This offer proved to be most fortunate, as my attempts to replicate the issue were mostly unsuccessful. The problem did reoccur, but I was seemingly unable to create a situation where I was certain the BSOD would be triggered and indicate the root cause. Over several weeks, I made several re-adjustments to my system to try and isolate the problem:

  • Reset the BIOS settings to their defaults.
  • To completely ensure there were no outstanding driver issues (the previously mentioned problem was caused by such a conflict), I performed a fresh re-install of Windows.
  • Switched the Corsair VX550W PSU back to the Enermax NoiseTaker EG701AX-VE W previously installed. Despite this not fixing the issue, I left he older supply installed after I used an online tool to check the suitability of the Corsair PSU against my current system spec. Choosing to allow for 10 USB devices and a small amount of overclocking headroom, the results suggested I would need a PSU capable of outputting 581W. Even adjusting the calculator for only 4 USB devices, the suggested PSU was 560W, still more than the 550W Corsair model could output.

None of these changes resolved the issue and so I decided to ship the GPU back to Overclockers; I had run out of troubleshooting options and I wanted their opinion on the GPU's stability. Even if they found no problem with the GPU, I would have the piece of mind that someone with a superior testing suite could confirm the card to be OK. I provided them with the troubleshooting steps I had undertaken and the following observations about the problem:

  • The issue only occurred when the system was idling, or at the most playing music.
  • There was no guarantee that leaving the system idle for any length of time would result in a reboot. In attempting to replicate the problem, I did not shut down or reboot the machine for over week and could not trigger a BSOD.
  • No matter how hard I pushed the system, whether in-game or using stress testing/benchmarking tools like FurMark and Unigine, the machine never rebooted or exhibited any strange behaviour of any kind.

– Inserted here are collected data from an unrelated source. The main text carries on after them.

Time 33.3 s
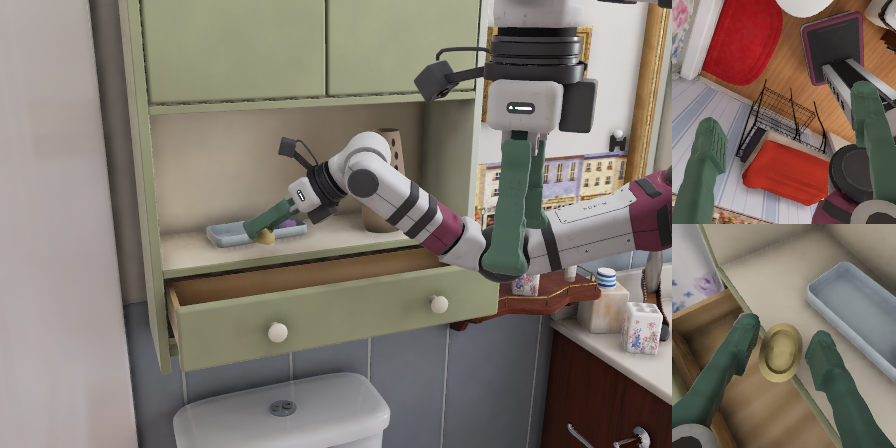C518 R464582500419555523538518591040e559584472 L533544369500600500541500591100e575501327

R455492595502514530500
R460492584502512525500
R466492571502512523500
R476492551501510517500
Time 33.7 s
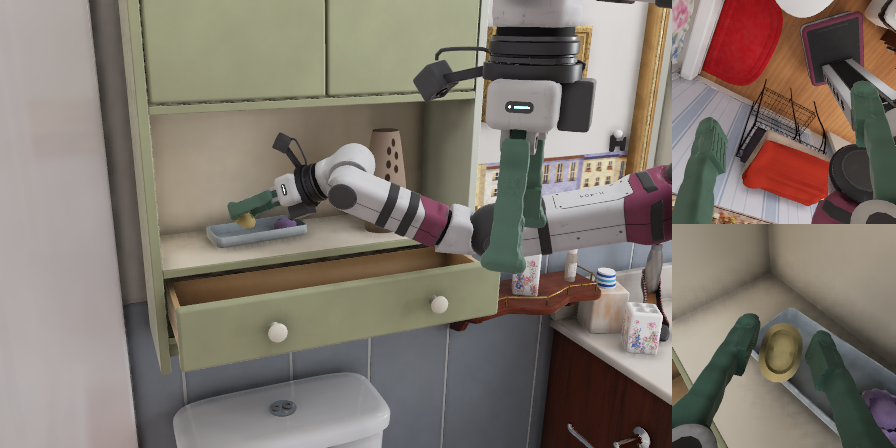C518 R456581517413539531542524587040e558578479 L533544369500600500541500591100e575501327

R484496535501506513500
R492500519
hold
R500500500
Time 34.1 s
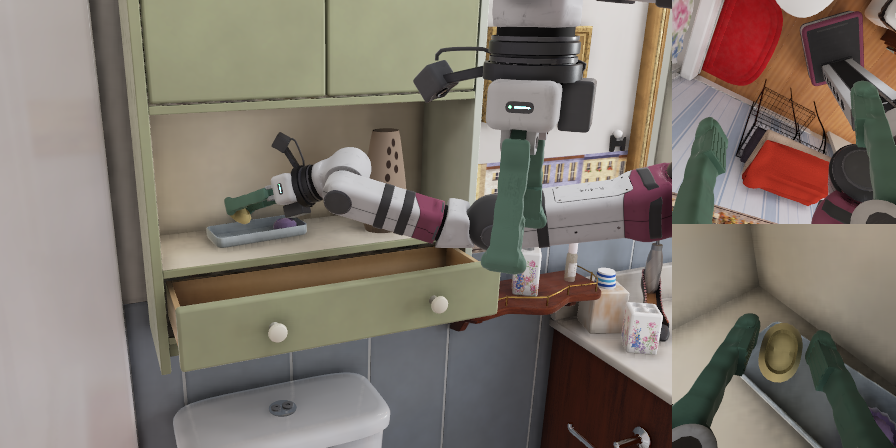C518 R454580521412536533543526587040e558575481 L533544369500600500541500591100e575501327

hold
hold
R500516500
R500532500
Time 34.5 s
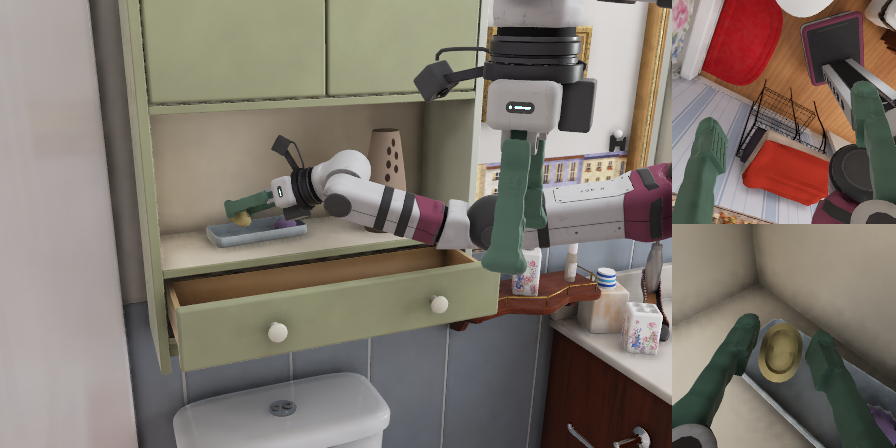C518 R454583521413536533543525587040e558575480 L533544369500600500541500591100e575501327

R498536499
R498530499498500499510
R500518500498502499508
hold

After just a couple of days, I received the following response from the Overclockers team:

"Graphics card passes all Tests with no issues, Tests Run: Crysis WarHead, 3D Mark 11, Furmark, 3Dmark Vantage, AVP, Lost Planet 2, Stone Benchmark MSI Kombuster, Resident Evil Benchmark, ATI Mecha, ATI Ladybug, Streetfighter Benchmark, Stone Giant and heaven benchmark tool, these were all tested at 1920 x 1200 resolution running maximum settings, tested on DX9, DX10 and DX11 where applicable"

They were unable to find a fault the card when under load, which was to be expected. While this wasn't the problem I had been experiencing, I didn't expect them to spend weeks waiting for a BSOD to occur! Even if they had gone to such length, I honestly doubt they would have seen the issue occur; I suspect the problem is quite specific to my system's configuration.

Since my card was returned to me and it's been re-installed into my system, the issue hasn't re-surfaced. I'm hoping that the act of re-seating the card may have been enough to resolve the issue, but it's more likely that the particular condition that caused the reboot hasn't arisen yet. I have my fingers crossed for the former, however!